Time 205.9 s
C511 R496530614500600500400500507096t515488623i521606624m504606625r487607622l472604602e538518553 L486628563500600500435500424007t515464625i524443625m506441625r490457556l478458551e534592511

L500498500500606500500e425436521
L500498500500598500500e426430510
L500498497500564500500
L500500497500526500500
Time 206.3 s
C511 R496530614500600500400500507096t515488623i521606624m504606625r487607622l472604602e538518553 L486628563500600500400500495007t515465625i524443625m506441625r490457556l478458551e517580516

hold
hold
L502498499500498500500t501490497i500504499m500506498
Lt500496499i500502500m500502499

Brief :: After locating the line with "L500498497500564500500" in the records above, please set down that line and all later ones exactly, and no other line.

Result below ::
L500498497500564500500
L500500497500526500500
Time 206.3 s
C511 R496530614500600500400500507096t515488623i521606624m504606625r487607622l472604602e538518553 L486628563500600500400500495007t515465625i524443625m506441625r490457556l478458551e517580516

hold
hold
L502498499500498500500t501490497i500504499m500506498
Lt500496499i500502500m500502499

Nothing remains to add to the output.